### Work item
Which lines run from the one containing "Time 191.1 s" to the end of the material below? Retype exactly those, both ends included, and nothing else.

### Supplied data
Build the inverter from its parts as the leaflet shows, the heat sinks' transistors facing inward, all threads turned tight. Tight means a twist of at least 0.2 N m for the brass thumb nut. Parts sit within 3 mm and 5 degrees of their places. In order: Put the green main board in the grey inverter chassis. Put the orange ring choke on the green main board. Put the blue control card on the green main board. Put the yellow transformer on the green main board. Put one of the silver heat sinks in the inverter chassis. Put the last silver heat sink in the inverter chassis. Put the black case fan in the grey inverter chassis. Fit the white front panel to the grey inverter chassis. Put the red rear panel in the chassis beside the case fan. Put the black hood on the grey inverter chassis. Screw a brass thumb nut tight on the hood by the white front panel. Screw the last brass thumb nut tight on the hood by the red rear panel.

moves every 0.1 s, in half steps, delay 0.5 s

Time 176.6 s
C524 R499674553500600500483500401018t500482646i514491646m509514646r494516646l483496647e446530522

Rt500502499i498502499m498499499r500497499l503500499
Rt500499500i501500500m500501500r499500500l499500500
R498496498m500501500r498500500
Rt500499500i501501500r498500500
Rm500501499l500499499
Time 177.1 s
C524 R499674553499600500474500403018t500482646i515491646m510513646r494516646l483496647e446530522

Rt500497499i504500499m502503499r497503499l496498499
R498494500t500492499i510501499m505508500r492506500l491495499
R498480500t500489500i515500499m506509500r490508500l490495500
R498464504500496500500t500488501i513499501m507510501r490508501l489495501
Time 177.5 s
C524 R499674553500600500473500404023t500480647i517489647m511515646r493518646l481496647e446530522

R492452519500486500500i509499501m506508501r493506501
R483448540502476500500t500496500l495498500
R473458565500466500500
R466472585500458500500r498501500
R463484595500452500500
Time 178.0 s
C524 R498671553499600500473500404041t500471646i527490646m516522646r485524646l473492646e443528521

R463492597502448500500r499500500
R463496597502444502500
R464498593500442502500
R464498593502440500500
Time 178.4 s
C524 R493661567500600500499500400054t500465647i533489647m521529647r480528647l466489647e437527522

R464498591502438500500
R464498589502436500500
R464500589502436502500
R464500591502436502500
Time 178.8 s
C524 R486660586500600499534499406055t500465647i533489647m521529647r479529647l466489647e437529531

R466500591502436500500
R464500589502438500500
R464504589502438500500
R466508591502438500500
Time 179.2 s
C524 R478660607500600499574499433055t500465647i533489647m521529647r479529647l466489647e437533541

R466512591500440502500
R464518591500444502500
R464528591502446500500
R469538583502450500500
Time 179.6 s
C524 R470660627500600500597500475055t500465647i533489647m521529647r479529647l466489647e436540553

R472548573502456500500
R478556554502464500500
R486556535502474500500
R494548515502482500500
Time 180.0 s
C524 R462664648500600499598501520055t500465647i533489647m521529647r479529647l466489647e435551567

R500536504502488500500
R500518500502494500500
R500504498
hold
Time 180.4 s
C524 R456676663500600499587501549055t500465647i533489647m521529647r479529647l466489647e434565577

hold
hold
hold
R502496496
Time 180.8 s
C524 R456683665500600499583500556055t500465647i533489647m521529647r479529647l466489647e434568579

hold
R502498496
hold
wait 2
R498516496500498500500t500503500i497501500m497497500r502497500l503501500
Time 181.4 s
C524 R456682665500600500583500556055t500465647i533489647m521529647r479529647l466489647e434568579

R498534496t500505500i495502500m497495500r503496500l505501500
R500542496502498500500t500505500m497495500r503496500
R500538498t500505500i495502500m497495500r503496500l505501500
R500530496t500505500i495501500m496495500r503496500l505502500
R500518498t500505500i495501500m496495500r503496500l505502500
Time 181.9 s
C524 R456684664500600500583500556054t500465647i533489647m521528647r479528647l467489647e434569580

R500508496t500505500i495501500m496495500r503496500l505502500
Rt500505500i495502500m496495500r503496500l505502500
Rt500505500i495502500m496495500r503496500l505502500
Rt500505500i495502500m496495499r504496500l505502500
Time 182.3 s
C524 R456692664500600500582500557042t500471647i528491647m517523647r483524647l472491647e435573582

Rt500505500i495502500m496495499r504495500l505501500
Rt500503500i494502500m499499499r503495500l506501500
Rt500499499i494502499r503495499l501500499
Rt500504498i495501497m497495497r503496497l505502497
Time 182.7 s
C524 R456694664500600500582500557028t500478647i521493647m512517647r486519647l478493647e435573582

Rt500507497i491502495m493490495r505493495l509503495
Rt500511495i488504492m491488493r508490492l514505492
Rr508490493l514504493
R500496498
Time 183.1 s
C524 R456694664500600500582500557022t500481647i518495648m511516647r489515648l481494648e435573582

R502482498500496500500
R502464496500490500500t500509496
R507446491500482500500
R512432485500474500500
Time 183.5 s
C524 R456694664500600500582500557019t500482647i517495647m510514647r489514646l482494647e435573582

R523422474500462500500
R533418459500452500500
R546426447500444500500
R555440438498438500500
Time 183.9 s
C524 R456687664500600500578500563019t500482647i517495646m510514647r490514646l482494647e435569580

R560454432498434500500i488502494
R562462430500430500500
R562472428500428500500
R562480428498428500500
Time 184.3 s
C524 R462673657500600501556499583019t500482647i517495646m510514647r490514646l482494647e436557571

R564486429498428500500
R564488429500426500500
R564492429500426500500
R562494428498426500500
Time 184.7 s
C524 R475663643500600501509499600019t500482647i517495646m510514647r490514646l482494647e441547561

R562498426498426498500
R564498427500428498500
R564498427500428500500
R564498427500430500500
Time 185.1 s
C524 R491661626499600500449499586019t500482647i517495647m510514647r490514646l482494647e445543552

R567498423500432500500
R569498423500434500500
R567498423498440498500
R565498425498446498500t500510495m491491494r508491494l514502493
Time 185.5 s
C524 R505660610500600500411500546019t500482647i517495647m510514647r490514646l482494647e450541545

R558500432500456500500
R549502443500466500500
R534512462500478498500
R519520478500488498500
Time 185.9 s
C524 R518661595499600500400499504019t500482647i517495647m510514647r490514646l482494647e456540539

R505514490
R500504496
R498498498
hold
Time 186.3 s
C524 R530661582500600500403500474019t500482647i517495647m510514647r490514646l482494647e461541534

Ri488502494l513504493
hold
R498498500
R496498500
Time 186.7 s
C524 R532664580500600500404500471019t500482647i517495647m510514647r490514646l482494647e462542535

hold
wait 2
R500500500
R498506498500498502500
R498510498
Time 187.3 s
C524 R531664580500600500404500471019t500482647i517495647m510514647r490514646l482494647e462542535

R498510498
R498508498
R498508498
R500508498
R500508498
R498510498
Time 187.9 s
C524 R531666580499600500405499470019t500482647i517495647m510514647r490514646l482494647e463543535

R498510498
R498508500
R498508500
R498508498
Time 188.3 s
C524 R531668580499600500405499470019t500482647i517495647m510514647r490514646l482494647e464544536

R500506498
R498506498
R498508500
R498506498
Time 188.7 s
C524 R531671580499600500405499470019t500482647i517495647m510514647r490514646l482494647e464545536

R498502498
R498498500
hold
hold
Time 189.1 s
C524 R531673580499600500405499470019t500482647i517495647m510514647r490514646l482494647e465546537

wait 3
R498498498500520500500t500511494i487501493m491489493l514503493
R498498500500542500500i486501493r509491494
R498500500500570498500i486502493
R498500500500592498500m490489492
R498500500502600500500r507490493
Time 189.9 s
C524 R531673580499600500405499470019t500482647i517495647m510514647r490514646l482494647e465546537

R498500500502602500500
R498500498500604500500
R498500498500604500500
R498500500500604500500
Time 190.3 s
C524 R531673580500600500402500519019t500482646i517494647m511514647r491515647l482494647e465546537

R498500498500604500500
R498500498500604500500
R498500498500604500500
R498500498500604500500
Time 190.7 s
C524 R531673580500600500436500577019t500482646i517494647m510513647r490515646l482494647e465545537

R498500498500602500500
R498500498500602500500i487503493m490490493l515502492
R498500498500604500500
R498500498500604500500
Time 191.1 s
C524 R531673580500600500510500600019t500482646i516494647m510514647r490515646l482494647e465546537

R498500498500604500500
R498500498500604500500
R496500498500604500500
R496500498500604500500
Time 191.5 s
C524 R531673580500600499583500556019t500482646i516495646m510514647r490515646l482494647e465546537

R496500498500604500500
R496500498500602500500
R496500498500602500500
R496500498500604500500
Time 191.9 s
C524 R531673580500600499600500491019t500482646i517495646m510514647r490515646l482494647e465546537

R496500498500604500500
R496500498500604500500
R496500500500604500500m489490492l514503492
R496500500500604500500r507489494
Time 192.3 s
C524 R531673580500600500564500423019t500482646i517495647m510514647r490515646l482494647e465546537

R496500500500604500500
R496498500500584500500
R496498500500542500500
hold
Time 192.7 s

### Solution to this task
Time 191.1 s
C524 R531673580500600500510500600019t500482646i516494647m510514647r490515646l482494647e465546537

R498500498500604500500
R498500498500604500500
R496500498500604500500
R496500498500604500500
Time 191.5 s
C524 R531673580500600499583500556019t500482646i516495646m510514647r490515646l482494647e465546537

R496500498500604500500
R496500498500602500500
R496500498500602500500
R496500498500604500500
Time 191.9 s
C524 R531673580500600499600500491019t500482646i517495646m510514647r490515646l482494647e465546537

R496500498500604500500
R496500498500604500500
R496500500500604500500m489490492l514503492
R496500500500604500500r507489494
Time 192.3 s
C524 R531673580500600500564500423019t500482646i517495647m510514647r490515646l482494647e465546537

R496500500500604500500
R496498500500584500500
R496498500500542500500
hold
Time 192.7 s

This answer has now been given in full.